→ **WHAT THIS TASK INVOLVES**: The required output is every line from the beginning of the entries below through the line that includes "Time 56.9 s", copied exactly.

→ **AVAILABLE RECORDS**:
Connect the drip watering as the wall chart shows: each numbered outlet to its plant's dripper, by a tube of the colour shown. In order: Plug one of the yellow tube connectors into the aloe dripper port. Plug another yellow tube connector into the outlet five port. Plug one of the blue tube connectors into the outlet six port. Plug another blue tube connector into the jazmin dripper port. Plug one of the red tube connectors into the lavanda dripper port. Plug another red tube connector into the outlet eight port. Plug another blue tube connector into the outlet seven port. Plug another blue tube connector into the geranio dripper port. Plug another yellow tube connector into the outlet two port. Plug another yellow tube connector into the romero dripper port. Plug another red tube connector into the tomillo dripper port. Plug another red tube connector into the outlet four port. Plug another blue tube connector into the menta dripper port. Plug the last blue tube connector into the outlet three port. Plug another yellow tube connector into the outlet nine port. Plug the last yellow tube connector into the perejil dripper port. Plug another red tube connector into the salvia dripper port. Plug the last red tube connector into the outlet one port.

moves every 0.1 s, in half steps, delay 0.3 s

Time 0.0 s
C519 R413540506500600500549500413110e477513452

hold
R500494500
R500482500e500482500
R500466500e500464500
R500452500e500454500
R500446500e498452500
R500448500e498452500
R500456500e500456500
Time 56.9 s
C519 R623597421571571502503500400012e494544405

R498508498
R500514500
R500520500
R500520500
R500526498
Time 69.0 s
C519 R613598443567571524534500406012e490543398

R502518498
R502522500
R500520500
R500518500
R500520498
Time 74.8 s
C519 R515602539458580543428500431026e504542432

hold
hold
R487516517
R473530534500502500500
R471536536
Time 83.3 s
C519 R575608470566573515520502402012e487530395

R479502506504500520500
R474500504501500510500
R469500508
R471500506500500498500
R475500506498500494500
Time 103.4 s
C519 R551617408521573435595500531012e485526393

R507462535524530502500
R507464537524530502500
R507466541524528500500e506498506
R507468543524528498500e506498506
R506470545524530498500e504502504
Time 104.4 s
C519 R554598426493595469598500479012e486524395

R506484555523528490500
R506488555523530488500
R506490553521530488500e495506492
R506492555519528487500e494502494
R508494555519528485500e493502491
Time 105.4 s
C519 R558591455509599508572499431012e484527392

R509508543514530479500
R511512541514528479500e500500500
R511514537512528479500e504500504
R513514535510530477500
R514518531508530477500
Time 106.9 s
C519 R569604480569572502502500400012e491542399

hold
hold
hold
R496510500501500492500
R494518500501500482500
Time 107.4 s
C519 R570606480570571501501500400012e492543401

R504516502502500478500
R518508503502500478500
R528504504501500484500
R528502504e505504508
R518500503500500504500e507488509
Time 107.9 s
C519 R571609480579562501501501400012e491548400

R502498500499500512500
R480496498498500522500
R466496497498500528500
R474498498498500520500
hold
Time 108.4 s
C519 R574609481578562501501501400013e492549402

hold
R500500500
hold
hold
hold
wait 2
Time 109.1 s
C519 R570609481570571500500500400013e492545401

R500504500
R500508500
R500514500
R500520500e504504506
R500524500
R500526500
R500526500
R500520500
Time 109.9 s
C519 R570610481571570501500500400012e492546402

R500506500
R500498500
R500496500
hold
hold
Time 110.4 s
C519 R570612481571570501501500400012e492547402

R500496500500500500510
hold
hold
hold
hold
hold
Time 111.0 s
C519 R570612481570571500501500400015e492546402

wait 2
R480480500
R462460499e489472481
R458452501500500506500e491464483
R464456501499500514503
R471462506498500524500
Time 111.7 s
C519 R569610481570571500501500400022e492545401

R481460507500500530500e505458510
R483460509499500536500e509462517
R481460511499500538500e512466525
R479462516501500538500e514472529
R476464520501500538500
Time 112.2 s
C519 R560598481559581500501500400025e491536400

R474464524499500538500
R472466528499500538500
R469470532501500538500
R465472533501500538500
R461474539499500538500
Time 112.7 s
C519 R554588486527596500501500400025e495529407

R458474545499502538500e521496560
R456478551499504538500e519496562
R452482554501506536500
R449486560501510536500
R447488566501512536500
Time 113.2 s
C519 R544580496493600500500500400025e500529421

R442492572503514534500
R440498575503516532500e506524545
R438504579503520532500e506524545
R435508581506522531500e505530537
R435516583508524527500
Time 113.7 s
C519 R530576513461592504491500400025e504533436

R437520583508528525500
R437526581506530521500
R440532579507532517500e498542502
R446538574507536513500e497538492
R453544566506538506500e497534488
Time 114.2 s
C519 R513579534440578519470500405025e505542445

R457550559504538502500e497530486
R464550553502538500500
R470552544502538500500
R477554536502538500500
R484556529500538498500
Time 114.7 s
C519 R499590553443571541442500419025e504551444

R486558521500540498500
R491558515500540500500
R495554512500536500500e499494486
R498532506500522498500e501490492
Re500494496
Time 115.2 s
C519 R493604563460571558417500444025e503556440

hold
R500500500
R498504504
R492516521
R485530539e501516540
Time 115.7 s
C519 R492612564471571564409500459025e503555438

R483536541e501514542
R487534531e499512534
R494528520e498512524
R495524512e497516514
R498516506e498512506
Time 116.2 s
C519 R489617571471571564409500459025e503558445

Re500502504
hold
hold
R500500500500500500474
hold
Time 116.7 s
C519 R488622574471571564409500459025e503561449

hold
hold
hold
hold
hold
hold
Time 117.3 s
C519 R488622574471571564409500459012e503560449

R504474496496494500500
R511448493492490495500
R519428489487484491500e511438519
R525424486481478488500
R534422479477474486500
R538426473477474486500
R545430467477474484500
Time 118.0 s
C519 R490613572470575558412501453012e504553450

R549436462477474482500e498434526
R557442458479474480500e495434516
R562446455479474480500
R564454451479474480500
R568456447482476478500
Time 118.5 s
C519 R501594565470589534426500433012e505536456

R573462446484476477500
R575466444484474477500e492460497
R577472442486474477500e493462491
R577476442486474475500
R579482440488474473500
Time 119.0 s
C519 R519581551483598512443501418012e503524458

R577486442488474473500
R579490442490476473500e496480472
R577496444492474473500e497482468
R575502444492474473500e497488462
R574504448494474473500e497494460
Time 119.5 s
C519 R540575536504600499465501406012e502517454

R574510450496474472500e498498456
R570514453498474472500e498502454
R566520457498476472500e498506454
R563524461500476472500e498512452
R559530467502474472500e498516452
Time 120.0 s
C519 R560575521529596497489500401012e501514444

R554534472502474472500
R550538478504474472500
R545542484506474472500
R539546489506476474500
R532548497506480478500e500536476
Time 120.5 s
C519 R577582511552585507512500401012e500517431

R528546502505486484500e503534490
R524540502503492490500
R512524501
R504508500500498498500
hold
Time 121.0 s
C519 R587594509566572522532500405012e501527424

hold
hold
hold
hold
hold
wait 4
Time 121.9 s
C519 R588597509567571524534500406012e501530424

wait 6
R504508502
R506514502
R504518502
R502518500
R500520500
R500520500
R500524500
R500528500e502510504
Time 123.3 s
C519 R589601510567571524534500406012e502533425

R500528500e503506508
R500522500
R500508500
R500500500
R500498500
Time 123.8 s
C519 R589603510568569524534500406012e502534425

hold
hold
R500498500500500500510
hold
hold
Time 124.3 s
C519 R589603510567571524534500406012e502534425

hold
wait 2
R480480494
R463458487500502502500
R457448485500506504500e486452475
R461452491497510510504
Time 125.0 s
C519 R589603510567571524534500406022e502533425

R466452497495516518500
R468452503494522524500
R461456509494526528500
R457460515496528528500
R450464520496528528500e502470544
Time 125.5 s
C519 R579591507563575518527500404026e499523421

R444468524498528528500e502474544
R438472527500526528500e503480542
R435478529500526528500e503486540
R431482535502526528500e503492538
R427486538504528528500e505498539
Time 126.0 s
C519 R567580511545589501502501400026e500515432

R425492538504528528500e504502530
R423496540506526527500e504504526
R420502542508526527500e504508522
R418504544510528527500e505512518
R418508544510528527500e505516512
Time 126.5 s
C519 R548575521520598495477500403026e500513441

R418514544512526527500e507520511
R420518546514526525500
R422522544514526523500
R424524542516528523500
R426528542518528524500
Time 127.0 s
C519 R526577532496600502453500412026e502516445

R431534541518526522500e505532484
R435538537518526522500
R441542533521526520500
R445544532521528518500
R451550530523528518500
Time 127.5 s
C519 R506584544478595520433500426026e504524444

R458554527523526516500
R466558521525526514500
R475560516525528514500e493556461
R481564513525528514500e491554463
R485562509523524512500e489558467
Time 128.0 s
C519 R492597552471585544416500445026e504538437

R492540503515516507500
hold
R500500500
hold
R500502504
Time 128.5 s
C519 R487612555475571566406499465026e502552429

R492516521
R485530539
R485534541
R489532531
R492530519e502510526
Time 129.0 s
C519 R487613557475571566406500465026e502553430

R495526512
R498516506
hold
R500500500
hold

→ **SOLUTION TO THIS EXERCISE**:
Connect the drip watering as the wall chart shows: each numbered outlet to its plant's dripper, by a tube of the colour shown. In order: Plug one of the yellow tube connectors into the aloe dripper port. Plug another yellow tube connector into the outlet five port. Plug one of the blue tube connectors into the outlet six port. Plug another blue tube connector into the jazmin dripper port. Plug one of the red tube connectors into the lavanda dripper port. Plug another red tube connector into the outlet eight port. Plug another blue tube connector into the outlet seven port. Plug another blue tube connector into the geranio dripper port. Plug another yellow tube connector into the outlet two port. Plug another yellow tube connector into the romero dripper port. Plug another red tube connector into the tomillo dripper port. Plug another red tube connector into the outlet four port. Plug another blue tube connector into the menta dripper port. Plug the last blue tube connector into the outlet three port. Plug another yellow tube connector into the outlet nine port. Plug the last yellow tube connector into the perejil dripper port. Plug another red tube connector into the salvia dripper port. Plug the last red tube connector into the outlet one port.

moves every 0.1 s, in half steps, delay 0.3 s

Time 0.0 s
C519 R413540506500600500549500413110e477513452

hold
R500494500
R500482500e500482500
R500466500e500464500
R500452500e500454500
R500446500e498452500
R500448500e498452500
R500456500e500456500
Time 56.9 s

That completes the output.